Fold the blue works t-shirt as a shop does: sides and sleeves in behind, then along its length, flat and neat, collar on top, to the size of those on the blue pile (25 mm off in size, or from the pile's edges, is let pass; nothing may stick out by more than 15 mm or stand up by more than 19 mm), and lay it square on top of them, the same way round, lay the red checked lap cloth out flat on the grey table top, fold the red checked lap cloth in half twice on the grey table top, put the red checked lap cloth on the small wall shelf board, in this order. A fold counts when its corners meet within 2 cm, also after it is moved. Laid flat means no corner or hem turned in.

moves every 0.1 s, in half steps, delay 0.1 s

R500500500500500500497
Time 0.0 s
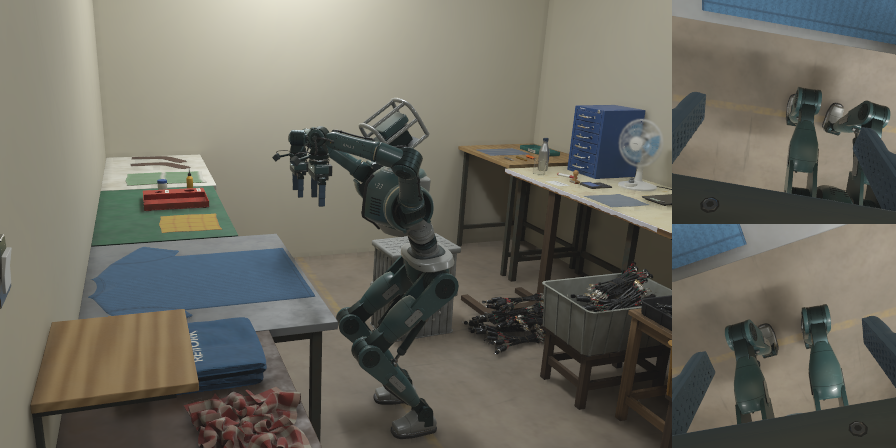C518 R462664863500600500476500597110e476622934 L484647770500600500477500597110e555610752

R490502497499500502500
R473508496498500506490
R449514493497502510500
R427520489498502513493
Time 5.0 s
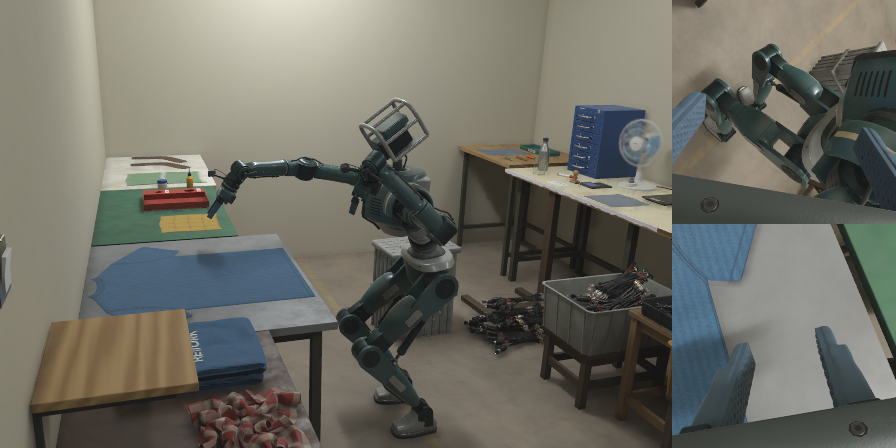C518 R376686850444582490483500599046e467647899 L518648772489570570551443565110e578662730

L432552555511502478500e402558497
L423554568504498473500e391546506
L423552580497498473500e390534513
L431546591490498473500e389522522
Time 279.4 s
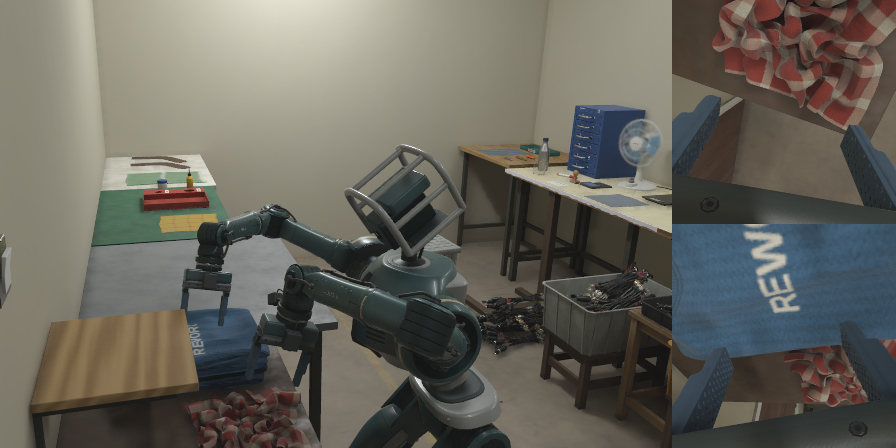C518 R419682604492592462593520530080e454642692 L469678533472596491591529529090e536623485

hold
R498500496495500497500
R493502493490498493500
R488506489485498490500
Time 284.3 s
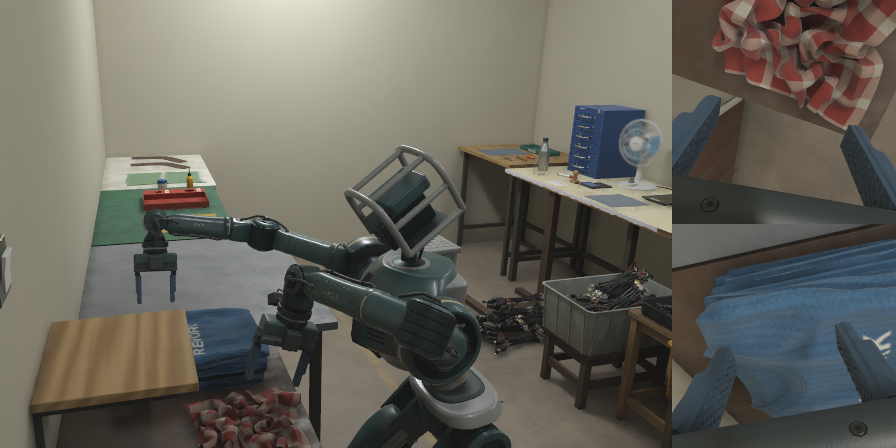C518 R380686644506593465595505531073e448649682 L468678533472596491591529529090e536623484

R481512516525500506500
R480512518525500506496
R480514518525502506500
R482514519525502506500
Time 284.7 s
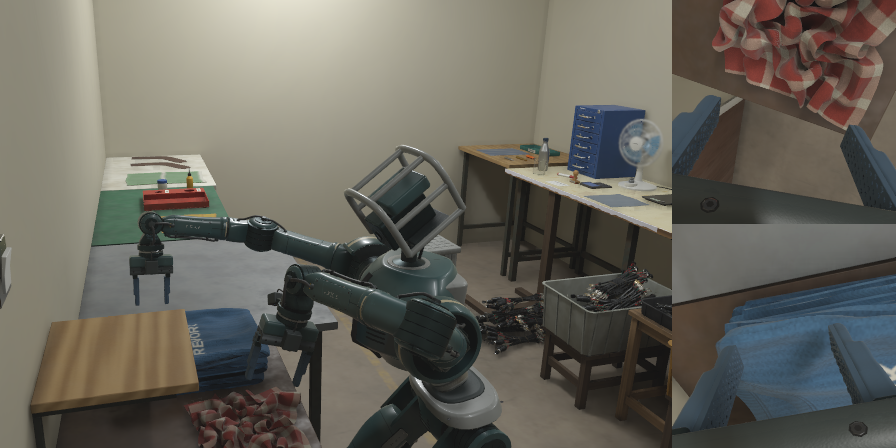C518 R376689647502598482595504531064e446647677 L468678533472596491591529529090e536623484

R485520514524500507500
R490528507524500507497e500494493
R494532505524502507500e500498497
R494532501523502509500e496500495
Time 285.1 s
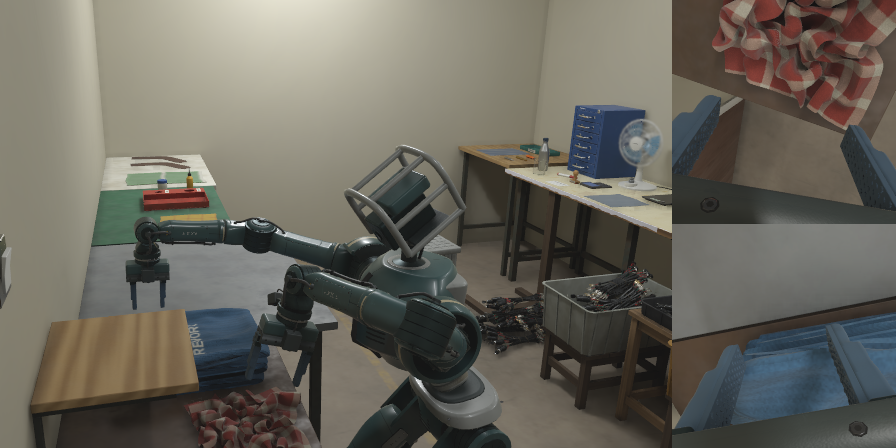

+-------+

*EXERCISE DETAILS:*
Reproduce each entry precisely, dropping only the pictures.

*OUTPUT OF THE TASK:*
Fold the blue works t-shirt as a shop does: sides and sleeves in behind, then along its length, flat and neat, collar on top, to the size of those on the blue pile (25 mm off in size, or from the pile's edges, is let pass; nothing may stick out by more than 15 mm or stand up by more than 19 mm), and lay it square on top of them, the same way round, lay the red checked lap cloth out flat on the grey table top, fold the red checked lap cloth in half twice on the grey table top, put the red checked lap cloth on the small wall shelf board, in this order. A fold counts when its corners meet within 2 cm, also after it is moved. Laid flat means no corner or hem turned in.

moves every 0.1 s, in half steps, delay 0.1 s

R500500500500500500497
Time 0.0 s
C518 R462664863500600500476500597110e476622934 L484647770500600500477500597110e555610752

R490502497499500502500
R473508496498500506490
R449514493497502510500
R427520489498502513493
Time 5.0 s
C518 R376686850444582490483500599046e467647899 L518648772489570570551443565110e578662730

L432552555511502478500e402558497
L423554568504498473500e391546506
L423552580497498473500e390534513
L431546591490498473500e389522522
Time 279.4 s
C518 R419682604492592462593520530080e454642692 L469678533472596491591529529090e536623485

hold
R498500496495500497500
R493502493490498493500
R488506489485498490500
Time 284.3 s
C518 R380686644506593465595505531073e448649682 L468678533472596491591529529090e536623484

R481512516525500506500
R480512518525500506496
R480514518525502506500
R482514519525502506500
Time 284.7 s
C518 R376689647502598482595504531064e446647677 L468678533472596491591529529090e536623484

R485520514524500507500
R490528507524500507497e500494493
R494532505524502507500e500498497
R494532501523502509500e496500495
Time 285.1 s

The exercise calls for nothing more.